Na década de 60, junto com o movimento da contracultura, surgiu o anticoncepcional, e a leitura sociocultural desse advento foi tida como libertadora no contexto em que ela estava à época, inserida. Nesse processo, toda sabedoria conectada à natureza selvagem da mulher, foi gentilmente estimulada a desaparecer. Invalidada e esquecida homeopaticamente pela sociedade, pelos corpos, pela sensibilidade feminina. Mecanizamos o corpo feminino e reduzimos o período menstrual a uma ação biológica controlável, e ignoramos informações sobre o funcionamento cíclico do nosso próprio corpo.
Nos últimos anos, porém, as mulheres têm se movimentado em direção a uma retomada destes saberes. Assuntos como ginecologia natural, círculos femininos, mandala lunar e vaporização do útero são parte do nosso Zeitgeist, acompanhados de um convite não para cancelar a medicina alopática, ou negar os recursos que ela oferece, mas para integrá-la aos conhecimentos ancestrais e à práticas ritualísticas que dão conta de um feminino consciente, autônomo, intuitivo, selvagem e profundamente ligado à natureza.
“Onça” é o primeiro álbum da artista Alfamor, e aborda, em suas letras, temas contemporâneos e reflexões sobre ser mulher, autoconhecimento, política e espiritualidade. Nos arranjos, há a ancestralidade do tambor diluída em ritmos como o reggae, o rock e latinidades, tudo sob a supervisão da influência pop contemporânea. O álbum tem produção assinada por Saulo Duarte, parceiro de Alfamor em todas as composições, e conta com participações especiais como a da banda argentina Perotá Chingó, Mãeana e Mateus Aleluia.

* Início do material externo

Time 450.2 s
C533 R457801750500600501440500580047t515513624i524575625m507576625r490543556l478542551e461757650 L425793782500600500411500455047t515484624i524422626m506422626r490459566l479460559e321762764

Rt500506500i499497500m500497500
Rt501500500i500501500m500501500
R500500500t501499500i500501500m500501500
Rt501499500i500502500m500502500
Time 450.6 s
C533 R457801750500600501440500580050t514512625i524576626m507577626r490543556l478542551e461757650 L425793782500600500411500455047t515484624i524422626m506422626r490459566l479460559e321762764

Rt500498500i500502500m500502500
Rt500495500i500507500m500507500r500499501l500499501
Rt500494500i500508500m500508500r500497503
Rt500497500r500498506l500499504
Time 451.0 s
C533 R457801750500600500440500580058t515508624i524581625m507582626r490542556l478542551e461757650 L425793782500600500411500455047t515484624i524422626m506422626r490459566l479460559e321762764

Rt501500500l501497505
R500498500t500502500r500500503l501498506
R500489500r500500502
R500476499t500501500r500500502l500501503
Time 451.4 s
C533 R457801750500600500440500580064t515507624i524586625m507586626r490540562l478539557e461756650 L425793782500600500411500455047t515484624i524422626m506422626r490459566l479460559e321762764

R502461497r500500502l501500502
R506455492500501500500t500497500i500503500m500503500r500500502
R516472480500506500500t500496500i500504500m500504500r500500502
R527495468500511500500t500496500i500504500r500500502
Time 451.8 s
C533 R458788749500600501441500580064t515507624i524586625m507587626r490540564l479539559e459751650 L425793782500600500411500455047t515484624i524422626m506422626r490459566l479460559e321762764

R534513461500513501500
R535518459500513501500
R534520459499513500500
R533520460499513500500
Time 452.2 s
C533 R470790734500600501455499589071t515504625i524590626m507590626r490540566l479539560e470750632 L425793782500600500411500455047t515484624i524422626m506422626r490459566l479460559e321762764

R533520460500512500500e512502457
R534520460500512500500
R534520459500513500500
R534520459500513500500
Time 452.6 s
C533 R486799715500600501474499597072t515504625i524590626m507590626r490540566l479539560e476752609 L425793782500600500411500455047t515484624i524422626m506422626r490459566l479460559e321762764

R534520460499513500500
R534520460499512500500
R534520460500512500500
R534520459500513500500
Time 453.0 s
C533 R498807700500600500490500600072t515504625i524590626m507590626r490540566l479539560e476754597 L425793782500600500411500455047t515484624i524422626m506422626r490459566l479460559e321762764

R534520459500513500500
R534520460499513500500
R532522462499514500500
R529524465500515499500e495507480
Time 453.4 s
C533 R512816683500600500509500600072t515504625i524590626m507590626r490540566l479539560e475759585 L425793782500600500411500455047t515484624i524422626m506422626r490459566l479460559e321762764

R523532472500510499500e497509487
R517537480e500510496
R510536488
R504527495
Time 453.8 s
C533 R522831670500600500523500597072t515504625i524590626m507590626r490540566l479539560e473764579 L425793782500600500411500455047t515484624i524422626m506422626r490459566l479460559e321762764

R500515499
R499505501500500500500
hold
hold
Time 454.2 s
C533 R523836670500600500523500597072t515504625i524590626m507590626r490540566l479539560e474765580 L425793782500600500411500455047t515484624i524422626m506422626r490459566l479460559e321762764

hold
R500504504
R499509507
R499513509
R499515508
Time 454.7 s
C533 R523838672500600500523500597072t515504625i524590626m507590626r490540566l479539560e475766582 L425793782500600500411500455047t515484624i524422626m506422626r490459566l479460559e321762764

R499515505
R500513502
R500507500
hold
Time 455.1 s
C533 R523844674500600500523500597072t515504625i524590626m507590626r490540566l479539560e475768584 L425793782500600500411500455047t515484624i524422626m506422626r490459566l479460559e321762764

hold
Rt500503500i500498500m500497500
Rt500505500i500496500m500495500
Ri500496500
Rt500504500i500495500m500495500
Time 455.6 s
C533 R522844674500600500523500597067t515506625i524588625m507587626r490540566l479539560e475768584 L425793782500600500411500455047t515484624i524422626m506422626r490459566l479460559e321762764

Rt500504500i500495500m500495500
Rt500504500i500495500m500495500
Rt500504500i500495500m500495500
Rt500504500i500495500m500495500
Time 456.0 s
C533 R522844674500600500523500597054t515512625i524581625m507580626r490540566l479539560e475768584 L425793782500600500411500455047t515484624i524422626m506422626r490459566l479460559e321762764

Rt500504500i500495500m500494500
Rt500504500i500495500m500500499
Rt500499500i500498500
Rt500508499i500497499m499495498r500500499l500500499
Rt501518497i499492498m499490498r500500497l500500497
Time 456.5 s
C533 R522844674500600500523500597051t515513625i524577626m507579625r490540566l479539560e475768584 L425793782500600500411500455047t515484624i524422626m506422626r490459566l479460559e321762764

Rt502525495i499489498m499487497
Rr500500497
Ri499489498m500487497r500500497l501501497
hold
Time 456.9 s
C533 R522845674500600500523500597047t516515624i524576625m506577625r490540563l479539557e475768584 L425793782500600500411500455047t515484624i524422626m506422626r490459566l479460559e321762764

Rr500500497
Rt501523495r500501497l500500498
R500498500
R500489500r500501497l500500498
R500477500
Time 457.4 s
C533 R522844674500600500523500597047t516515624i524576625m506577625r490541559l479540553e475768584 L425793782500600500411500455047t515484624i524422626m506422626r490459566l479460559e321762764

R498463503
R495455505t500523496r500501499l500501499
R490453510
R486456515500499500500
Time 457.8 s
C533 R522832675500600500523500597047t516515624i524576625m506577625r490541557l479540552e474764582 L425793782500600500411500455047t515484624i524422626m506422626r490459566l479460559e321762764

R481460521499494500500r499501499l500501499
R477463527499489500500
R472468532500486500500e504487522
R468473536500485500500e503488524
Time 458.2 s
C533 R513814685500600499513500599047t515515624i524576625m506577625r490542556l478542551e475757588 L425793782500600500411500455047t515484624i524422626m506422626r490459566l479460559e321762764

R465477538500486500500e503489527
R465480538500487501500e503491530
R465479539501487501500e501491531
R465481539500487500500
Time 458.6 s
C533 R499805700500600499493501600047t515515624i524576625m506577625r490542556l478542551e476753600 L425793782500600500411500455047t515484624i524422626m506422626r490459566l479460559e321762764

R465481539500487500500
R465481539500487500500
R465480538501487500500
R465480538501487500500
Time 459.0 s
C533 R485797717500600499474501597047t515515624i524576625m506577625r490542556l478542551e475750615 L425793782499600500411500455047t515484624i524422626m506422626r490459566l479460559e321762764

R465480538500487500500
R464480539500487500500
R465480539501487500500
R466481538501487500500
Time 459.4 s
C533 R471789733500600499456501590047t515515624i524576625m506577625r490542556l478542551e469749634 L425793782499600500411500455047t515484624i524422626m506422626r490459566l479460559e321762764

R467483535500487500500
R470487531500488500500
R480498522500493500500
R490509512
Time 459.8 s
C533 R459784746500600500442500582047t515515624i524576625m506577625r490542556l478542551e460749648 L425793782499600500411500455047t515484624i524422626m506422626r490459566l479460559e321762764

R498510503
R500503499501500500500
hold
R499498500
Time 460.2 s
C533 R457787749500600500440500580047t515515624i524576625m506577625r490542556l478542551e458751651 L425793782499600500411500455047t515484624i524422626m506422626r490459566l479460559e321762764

Vale a pena destacar a faixa “Babylon”, uma espécie de manifesto suingado, cheio de mensagens sutis sobre a liberdade feminina e a luta contra o patriarcado. A bem-vinda (e paradoxal?) “Semente” foi escrita em 2018, no dia da eleição daquele que não se comove com a natureza, daquele que estranha a arte, daquele que usa a religião como adereço político, daquele que se sente ofendido com a ciência.
Alfamor se diz polimorfa, e suas diversas formas manifestas incluem a música, o desenho, a tatuagem, a escrita. Seu universo parte de uma sabedoria intuitiva para revelar aos poucos, variados convites subjetivos e metafóricos, capazes de esclarecer sob a luz da lua cheia, temas que dizem respeito ao universo feminino. É o diálogo que o álbum “Onça” deixa em forma de canção. Sete faixas para pensar o feminino de agora e repensar em tempo a relação com nossos corpos-morada, com nossas sementes sagradas, nossas entradas batidas na palma Paô. Para o solo feminino, todo chão é fogo.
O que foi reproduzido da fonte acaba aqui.